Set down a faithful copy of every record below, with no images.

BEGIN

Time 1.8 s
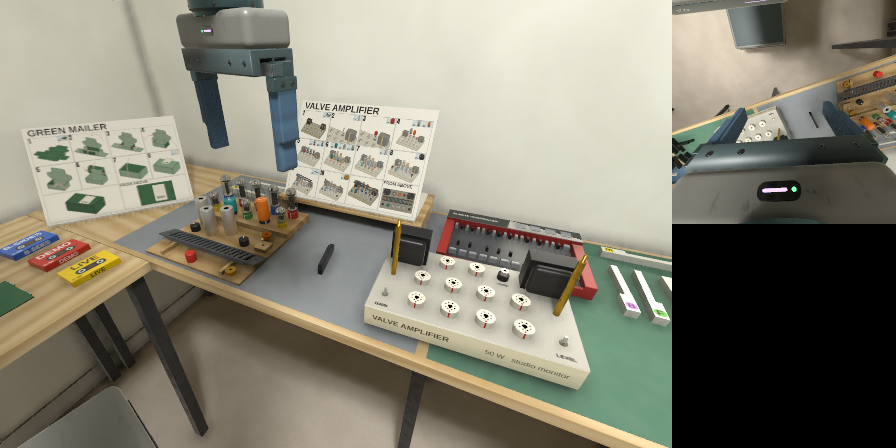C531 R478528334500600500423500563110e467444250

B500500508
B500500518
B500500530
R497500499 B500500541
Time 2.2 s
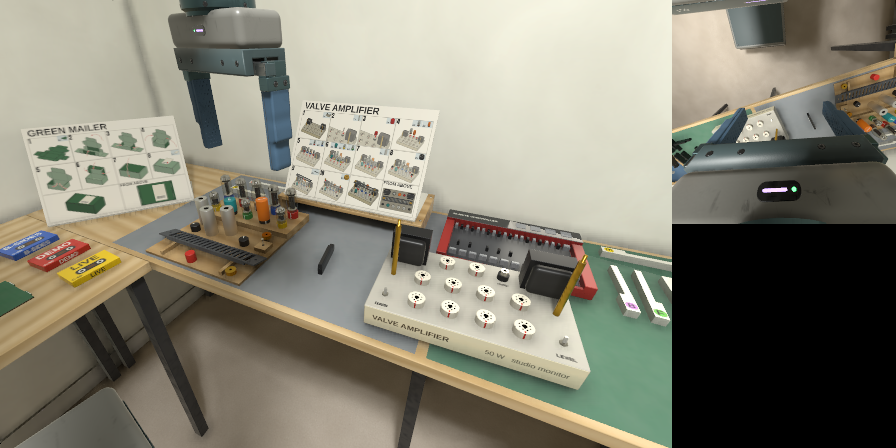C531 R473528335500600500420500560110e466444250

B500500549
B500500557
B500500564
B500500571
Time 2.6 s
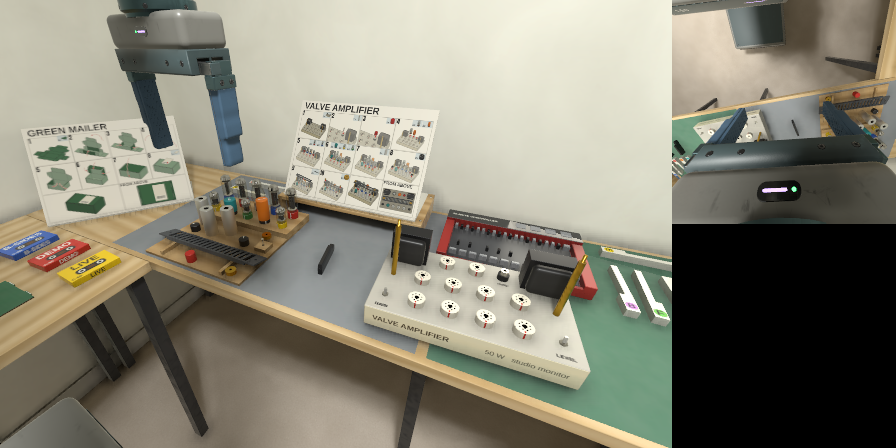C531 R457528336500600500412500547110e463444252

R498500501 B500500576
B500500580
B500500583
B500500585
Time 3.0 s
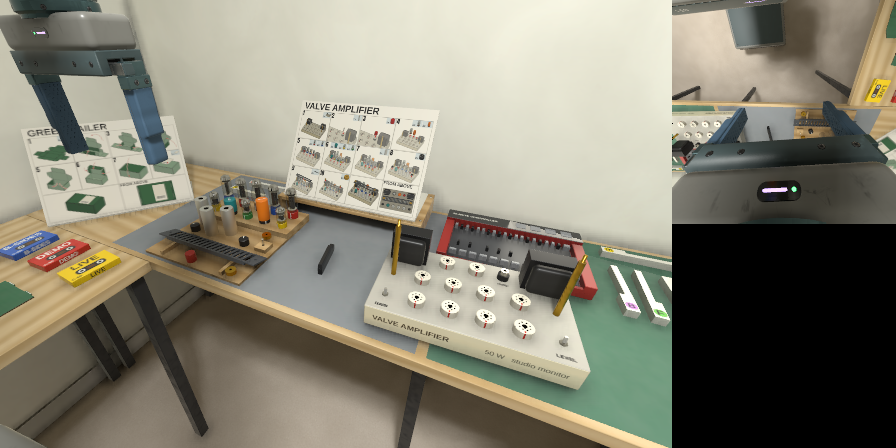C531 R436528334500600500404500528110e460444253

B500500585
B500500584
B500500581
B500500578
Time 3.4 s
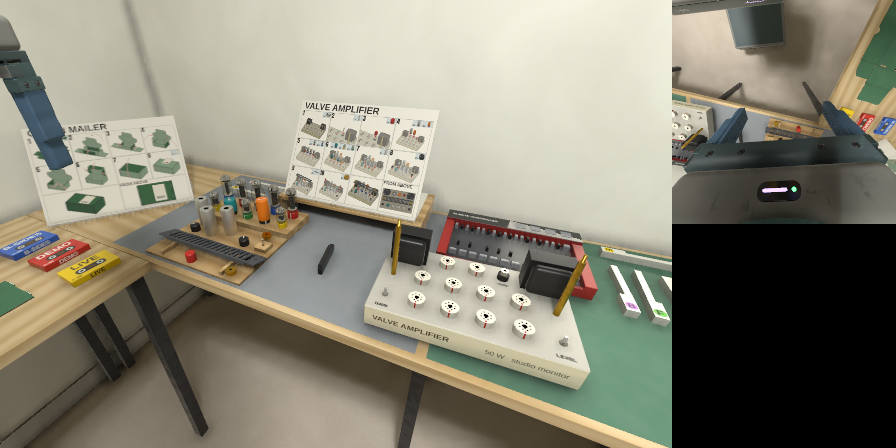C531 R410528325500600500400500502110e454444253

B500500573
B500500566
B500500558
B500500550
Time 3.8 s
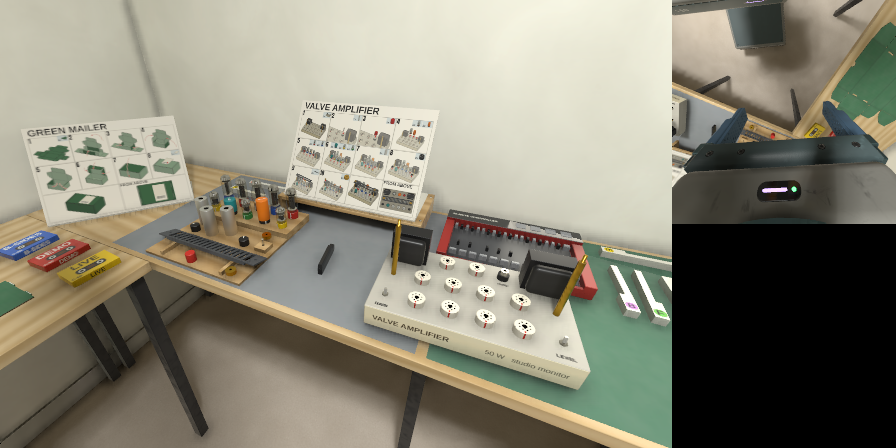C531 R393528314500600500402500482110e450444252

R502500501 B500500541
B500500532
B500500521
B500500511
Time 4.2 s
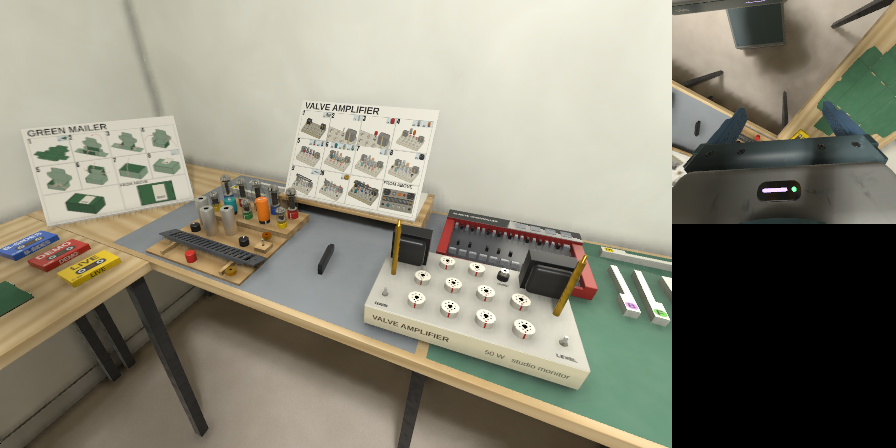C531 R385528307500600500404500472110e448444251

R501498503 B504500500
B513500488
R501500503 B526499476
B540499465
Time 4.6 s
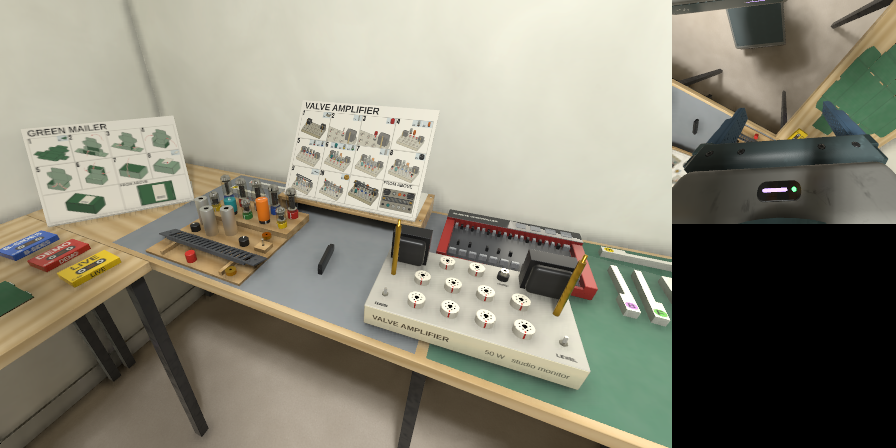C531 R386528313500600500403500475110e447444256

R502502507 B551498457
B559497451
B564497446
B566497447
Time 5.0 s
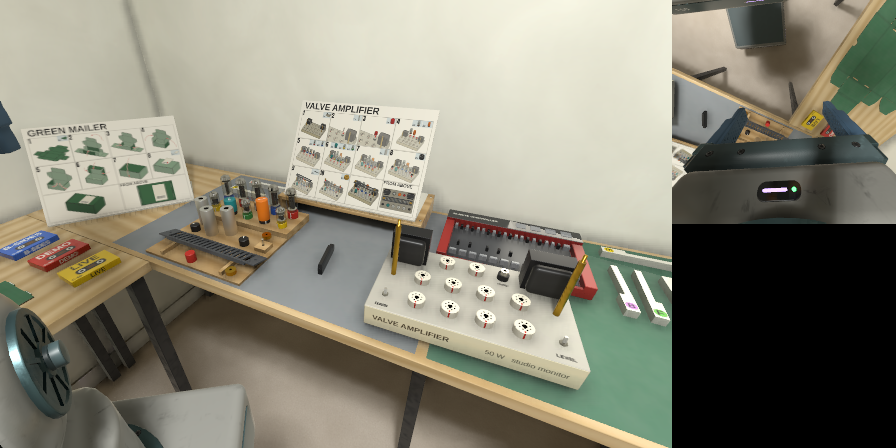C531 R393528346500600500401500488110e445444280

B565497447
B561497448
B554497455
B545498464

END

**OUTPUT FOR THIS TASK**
Time 1.8 s
C531 R478528334500600500423500563110e467444250

B500500508
B500500518
B500500530
R497500499 B500500541
Time 2.2 s
C531 R473528335500600500420500560110e466444250

B500500549
B500500557
B500500564
B500500571
Time 2.6 s
C531 R457528336500600500412500547110e463444252

R498500501 B500500576
B500500580
B500500583
B500500585
Time 3.0 s
C531 R436528334500600500404500528110e460444253

B500500585
B500500584
B500500581
B500500578
Time 3.4 s
C531 R410528325500600500400500502110e454444253

B500500573
B500500566
B500500558
B500500550
Time 3.8 s
C531 R393528314500600500402500482110e450444252

R502500501 B500500541
B500500532
B500500521
B500500511
Time 4.2 s
C531 R385528307500600500404500472110e448444251

R501498503 B504500500
B513500488
R501500503 B526499476
B540499465
Time 4.6 s
C531 R386528313500600500403500475110e447444256

R502502507 B551498457
B559497451
B564497446
B566497447
Time 5.0 s
C531 R393528346500600500401500488110e445444280

B565497447
B561497448
B554497455
B545498464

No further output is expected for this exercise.